Option C — Self-signed (dev / lab only)

Acceptable for short-lived test installs. Agents will refuse the cert in default mode; you must pass -AllowHttp (PowerShell installer) or --allow-insecure-tls (Linux/macOS installer) to skip verification. Do not use self-signed in any environment that holds real inventory data.

openssl req -x509 -newkey rsa:2048 -nodes -days 365 \
  -keyout ssl/key.pem -out ssl/cert.pem \
  -subj "/CN=sentrikat.local"
chmod 600 ssl/key.pem

docker compose down && docker compose up -d

Cert renewal automation

Let's Encrypt certs expire every 90 days. Inside the container is the wrong place to renew — use a host-level cron / systemd timer that:

  1. Runs certbot renew (which is a no-op if the cert is more than 30 days from expiry).
  2. Copies fullchain.pem and privkey.pem into ./ssl/ if they changed.
  3. Sends nginx a SIGHUP to pick up the new cert without dropping connections.

A complete /etc/cron.daily/sentrikat-cert-renew script:

#!/bin/bash
set -e
cd /opt/sentrikat

certbot renew --quiet --no-self-upgrade

LIVE=/etc/letsencrypt/live/sentrikat.example.com
if [ "$LIVE/fullchain.pem" -nt ssl/cert.pem ]; then
  cp "$LIVE/fullchain.pem" ssl/cert.pem
  cp "$LIVE/privkey.pem"   ssl/key.pem
  chown $(stat -c '%u:%g' .) ssl/*.pem
  chmod 600 ssl/key.pem
  docker compose kill -s SIGHUP nginx
fi

For internal-CA certs the analogous job invokes whatever your CA's renewal command is (step ca renew, Vault PKI auto-renew, scheduled CSR submission, etc.) — same cp + SIGHUP afterwards.

Troubleshooting

SSL handshake failed from curl -v

Almost always one of:

  • cert.pem has wrong permissions or wrong owner.

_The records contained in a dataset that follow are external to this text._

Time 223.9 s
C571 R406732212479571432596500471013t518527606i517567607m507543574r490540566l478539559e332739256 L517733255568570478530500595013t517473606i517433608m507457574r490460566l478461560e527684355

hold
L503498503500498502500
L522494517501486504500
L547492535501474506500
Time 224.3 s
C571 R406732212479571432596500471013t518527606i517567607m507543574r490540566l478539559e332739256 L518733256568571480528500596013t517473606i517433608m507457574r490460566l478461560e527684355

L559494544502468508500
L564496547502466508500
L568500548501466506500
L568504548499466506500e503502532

Inside the container nginx runs as a non-root user; if your host bind-mount has mode 600 root:root the worker can't read the key. Fix: chmod 644 ssl/cert.pem (cert is public, can be world-readable) and chmod 600 ssl/key.pem with ownership matching the nginx user inside the image.
  • cert.pem is the leaf only, not the full chain. Some clients (browsers) tolerate this because they fetch missing intermediates; agents do not. Fix: concatenate leaf.pem + intermediate.pem into cert.pem (leaf first).
  • Wrong file format — DER instead of PEM, or PKCS#12 instead of PEM. Run openssl x509 -in ssl/cert.pem -noout -text and openssl rsa -in ssl/key.pem -check. Both must succeed and print parseable content.

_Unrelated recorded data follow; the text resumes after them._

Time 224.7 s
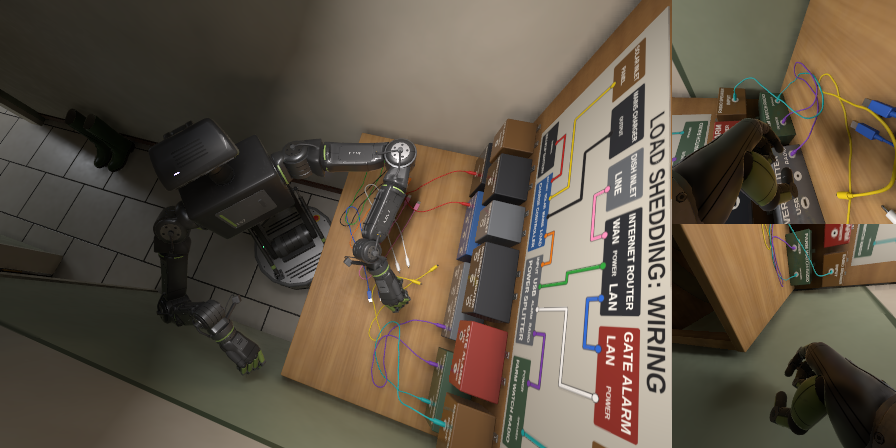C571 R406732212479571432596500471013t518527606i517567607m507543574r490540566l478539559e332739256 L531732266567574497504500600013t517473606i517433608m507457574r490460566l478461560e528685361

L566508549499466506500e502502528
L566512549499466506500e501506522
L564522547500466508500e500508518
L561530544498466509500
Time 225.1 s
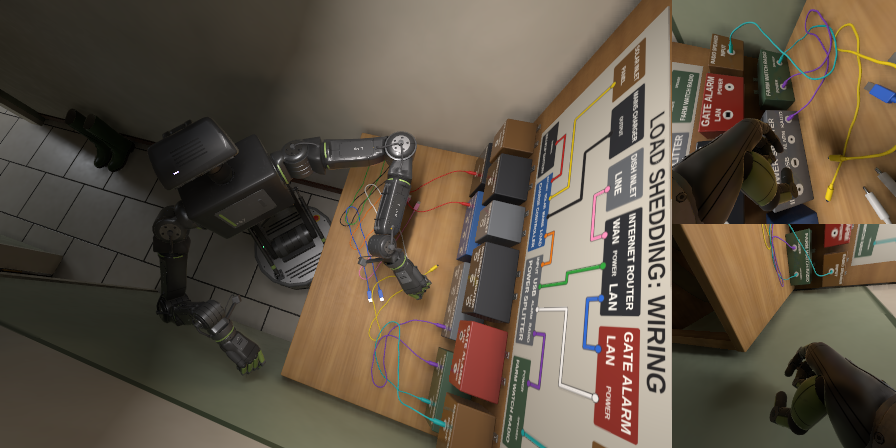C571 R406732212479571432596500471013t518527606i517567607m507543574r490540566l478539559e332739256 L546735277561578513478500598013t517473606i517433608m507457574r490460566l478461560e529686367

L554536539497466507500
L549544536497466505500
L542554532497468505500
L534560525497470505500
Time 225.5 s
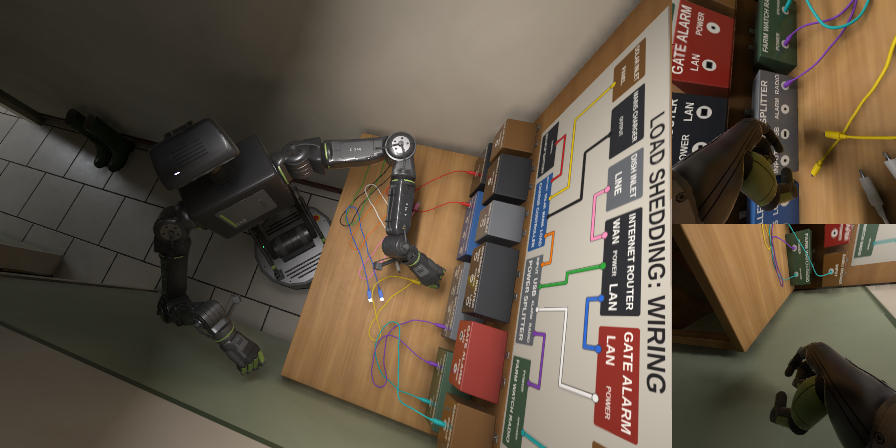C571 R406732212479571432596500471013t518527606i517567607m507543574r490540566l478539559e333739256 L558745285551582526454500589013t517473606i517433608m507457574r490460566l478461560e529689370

cert verification failed from agents

The agent reaches the API but rejects the cert. Means the agent's local trust store doesn't contain the issuing CA. Pick one:

  • Public CA (Let's Encrypt, DigiCert, Sectigo, etc.) — already in every OS trust store. If verification fails with a public CA, the cert chain on the server is incomplete (see "wrong chain" above).
  • Internal CA — add the CA root to the agent host's trust store (per-OS instructions in the agent docs).
  • Self-signed — reinstall the agent with -AllowHttp / --allow-insecure-tls (never in production).

If the SentriKat container itself talks to your internal CA-signed endpoints (LDAP, SMTP relay, Jira, etc.), mount the CA bundle into /app/custom-certs and the container's entrypoint will append it to the system trust store at boot — see Container User & Privilege Model for the bind-mount layout.

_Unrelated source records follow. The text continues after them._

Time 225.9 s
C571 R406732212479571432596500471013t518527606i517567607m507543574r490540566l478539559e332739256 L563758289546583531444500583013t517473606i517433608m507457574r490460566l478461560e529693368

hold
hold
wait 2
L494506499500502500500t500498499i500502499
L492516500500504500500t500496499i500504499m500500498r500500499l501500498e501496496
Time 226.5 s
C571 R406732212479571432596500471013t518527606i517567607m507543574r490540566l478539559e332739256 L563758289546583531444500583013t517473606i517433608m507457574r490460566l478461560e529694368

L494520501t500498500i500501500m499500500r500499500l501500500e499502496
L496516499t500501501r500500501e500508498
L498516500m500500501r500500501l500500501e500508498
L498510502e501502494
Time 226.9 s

nginx logs show SSL_CTX_use_PrivateKey_file error

Key and cert don't match. Confirm with:

openssl x509 -in ssl/cert.pem -noout -modulus | openssl md5
openssl rsa  -in ssl/key.pem  -noout -modulus | openssl md5
# the two MD5 values must be identical

If they differ you've mixed certs from different issuance batches — re-issue or copy the right pair.